The Thai government’s efforts to raise a further ฿1 trillion in borrowing to fund its economic stimulus package is being closely watched by analysts. One significant and positive side effect may be that the days of the Thai baht being seen as a safe haven for foreign capital may be finally put behind the kingdom leading to a more competitive currency. However, for now, all eyes are on the government’s management of the Covid 19 virus and its ability to get the economy back to work which may be a tricky balancing act as it seeks to avoid another outbreak.
The Director-General of the Thai Public Debt Management Office, Patricia Mongkhonvanit, on Thursday indicated that the government is already in talks with international parties exploring financing methods to fund a huge ฿1.9 stimulus package that has raised concerns among some observers that it may burden the country with an unsustainable debt load.
The Director-General of the Public Debt Management Office in Thailand has confirmed that the government is looking at a range of options to raise at least ฿1 trillion which will be needed to fund the gigantic stimulus package agreed in principle by the Thai cabinet last Tuesday.
The scale of the package, comprised of support for the private bond market, loans to the small business sector and direct income payments, has raised questions about the sustainability of such government expenditure and the consequences of higher than normal government debt given the country’s already sky-high level of personal borrowing.
Some estimates that the borrowing package could take government debt close to the legal ceiling
There have been estimates suggesting that the borrowing package required to fund the plan set out this week will bring government borrowing to 57% of GDP, a fraction short of the 60% which is the limit placed on it by law.

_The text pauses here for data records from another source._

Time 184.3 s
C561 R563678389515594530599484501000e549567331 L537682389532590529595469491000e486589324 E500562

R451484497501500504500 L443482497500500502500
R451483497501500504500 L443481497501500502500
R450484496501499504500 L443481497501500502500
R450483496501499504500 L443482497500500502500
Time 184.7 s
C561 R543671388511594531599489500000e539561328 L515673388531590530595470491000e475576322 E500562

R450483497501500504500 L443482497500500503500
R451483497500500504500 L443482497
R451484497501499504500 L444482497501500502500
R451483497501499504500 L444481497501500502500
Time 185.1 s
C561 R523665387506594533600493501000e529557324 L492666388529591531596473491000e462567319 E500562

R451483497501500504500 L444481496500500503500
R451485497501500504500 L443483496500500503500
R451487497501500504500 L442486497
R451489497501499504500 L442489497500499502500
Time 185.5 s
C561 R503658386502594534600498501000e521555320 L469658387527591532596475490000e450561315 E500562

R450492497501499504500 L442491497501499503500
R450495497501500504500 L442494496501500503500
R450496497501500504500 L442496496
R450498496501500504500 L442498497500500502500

Bank of Thailand sees a 5.3% contraction in 2020
The problem for Thailand is that following a bad year in 2019, 2020 according to realistic scenarios faced up to by the Bank of Thailand and the World Bank, will see the kingdom’s economy contract sharply.

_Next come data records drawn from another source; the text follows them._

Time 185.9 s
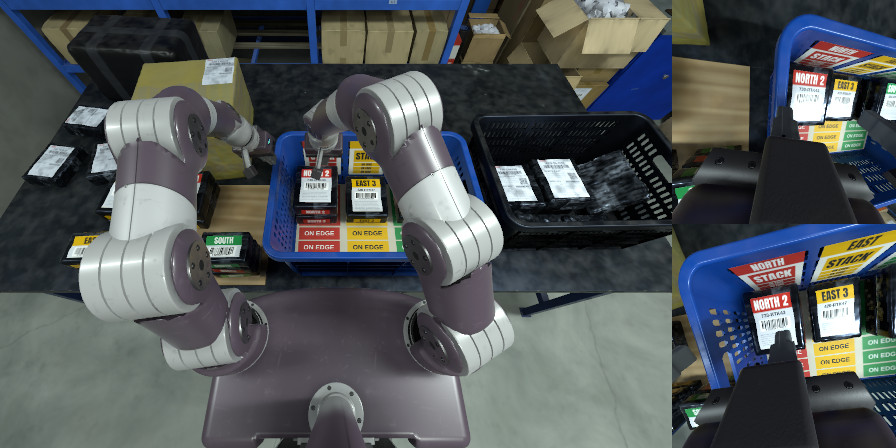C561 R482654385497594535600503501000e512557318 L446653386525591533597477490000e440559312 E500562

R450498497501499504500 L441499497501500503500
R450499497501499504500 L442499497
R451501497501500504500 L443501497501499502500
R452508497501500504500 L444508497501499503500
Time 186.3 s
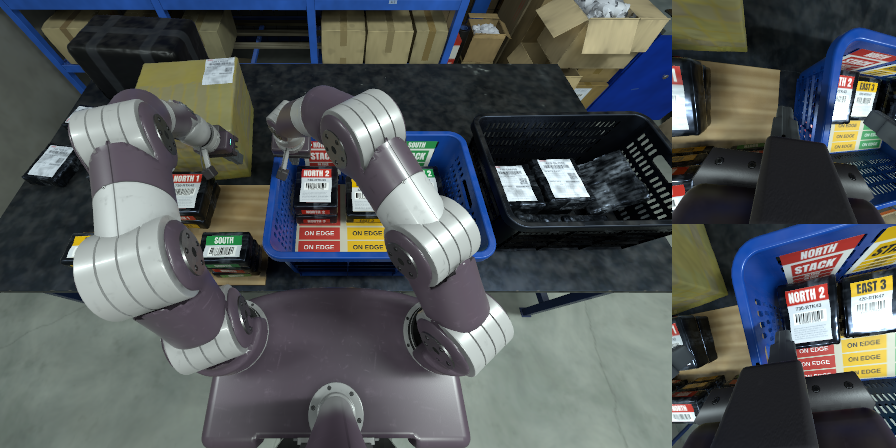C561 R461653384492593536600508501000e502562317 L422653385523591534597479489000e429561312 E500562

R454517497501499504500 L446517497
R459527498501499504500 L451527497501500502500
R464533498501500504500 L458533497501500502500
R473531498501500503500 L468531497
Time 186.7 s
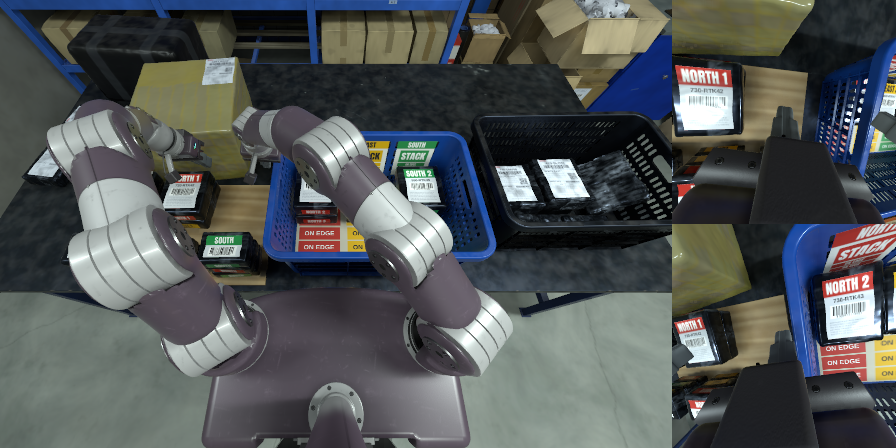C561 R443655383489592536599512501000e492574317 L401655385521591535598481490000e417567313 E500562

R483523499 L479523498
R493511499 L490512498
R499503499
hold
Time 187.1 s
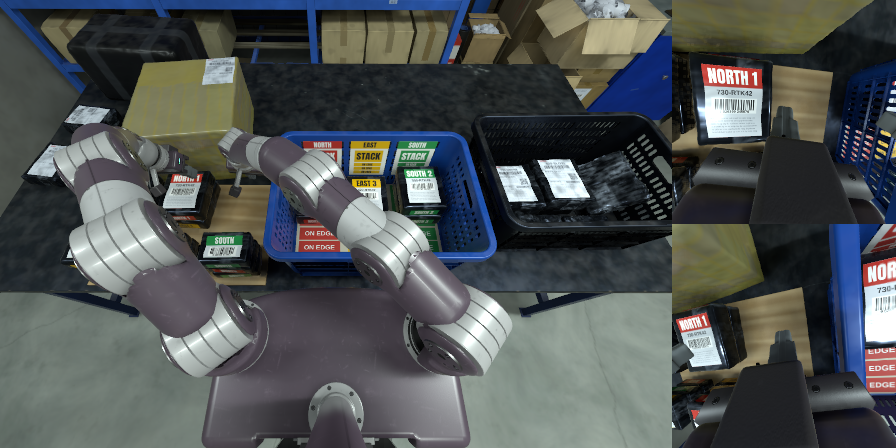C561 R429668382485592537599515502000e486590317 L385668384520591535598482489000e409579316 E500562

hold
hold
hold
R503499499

The Bank of Thailand is, in fact, suggesting a contraction of 5.3% as the government grapples with the difficult balancing act of ensuring the country is safe from the virus which has now remerged as a serious threat again in Japan.

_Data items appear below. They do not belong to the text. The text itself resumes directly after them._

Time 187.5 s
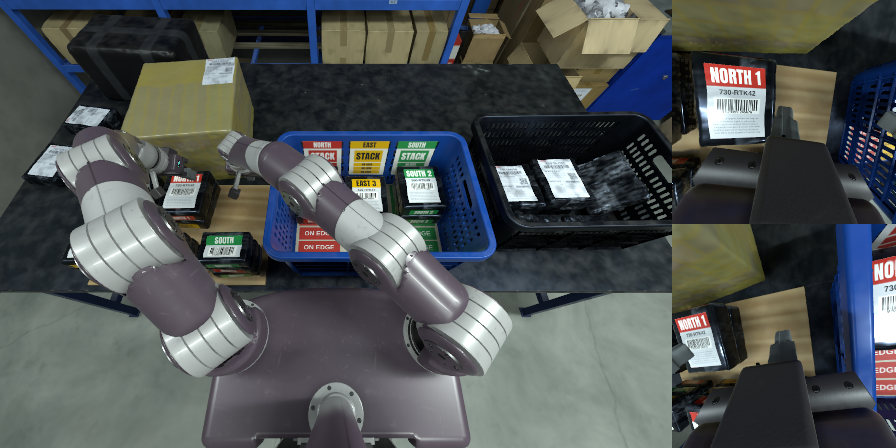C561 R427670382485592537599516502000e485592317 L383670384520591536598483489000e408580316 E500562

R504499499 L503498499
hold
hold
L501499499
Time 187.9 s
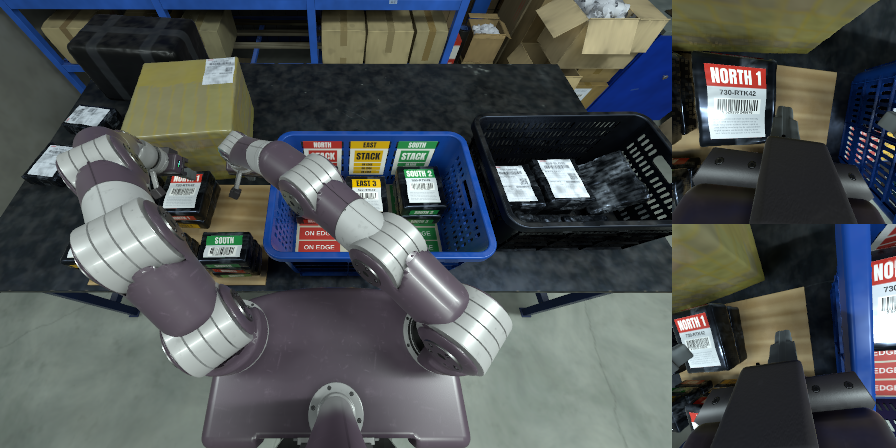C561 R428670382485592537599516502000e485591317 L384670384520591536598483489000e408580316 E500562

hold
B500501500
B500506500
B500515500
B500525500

It presents the government with quite a challenge and it will have to look to how other countries are handling the conundrum raised by this simple but tricky coronavirus which has stunned the world with its devastating impact and turned the global economy on its head in just a few months.
High household debt levels and an ageing workforce are key factors in this equation in the long run
There are also concerns among some economists that the Thai economy with its ageing workforce, already unsustainable levels of household debt and facing perhaps a world depression, may not be able to rebound out of the debt spiral as in previous crises which the kingdom was able to successfully shrug off.
Director is sanguine about the challenge
Patricia Mongkhonvanit, however, is sanguine about the challenge.
‘We’ll explore all possibilities,’ she was quoted on Thursday by New York financial news agency Bloomberg. ‘We won’t borrow ฿1 trillion all at once. We’ll proceed gradually, as the funding need arises.’
The problem for Thailand, of course, is that it will be joined in the market by countries from all over the globe attempting to effectively relaunch their economies.
Public debt team looking at a broad range of instruments and is optimistic about finding a package
Ms Patricia indicated that the Thai government will make use of a broad range of instruments to fund the package including government bonds and treasury bills as well as promissory notes, term loans and savings bonds.
She also indicated that the government may approach such institutions as the Asian Development Bank although Deputy Prime Minister Somnkid Jatusripitak earlier in the week ruled out a loan or financing from the International Monetary Fund.
Ms Patricia, sounded an optimistic note on Thursday. ‘Our objective is mainly to tap the local market first. There is ample domestic liquidity and demand for our products.’
Thai governments being closely watched by foreign analysts as this borrowing will be a new departure
The government’s moves are being closely watched by foreign analysts. The Australian and New Zealand Bank Group notes that the level of borrowing suggested by the government is twice the deficit run by the administration in the last few years.
One positive development as a consequence of this may well be a depreciation in the value of the Thai baht or at least an absence of the problems experienced during 2019 when the Thai currency became a safe haven or shelter for foreign capital.
It is hard to credit that as this year opened, this was a priority or key goal for the Bank of Thailand.
Talks with international parties already taking place says top official as foreign exchange risks weighed
Ms Patricia revealed that talks are already taking place with international partners as the government looks for a competitive package and contemplates the cost of such financing as well as foreign exchange risks which is a key consideration for any Thai government.
Goal is to treat this package is a once-off and separate it from normal government borrowing requirements
The Director-General indicated that the funding for the stimulus will be where possible, treated as separate to the government’s normal annual deficit.
She also observed that the market had stabilised since the Bank of Thailand intervened some weeks ago to support the fixed income mutual fund and corporate bond sectors which are a key target of the stimulus measures being proposed.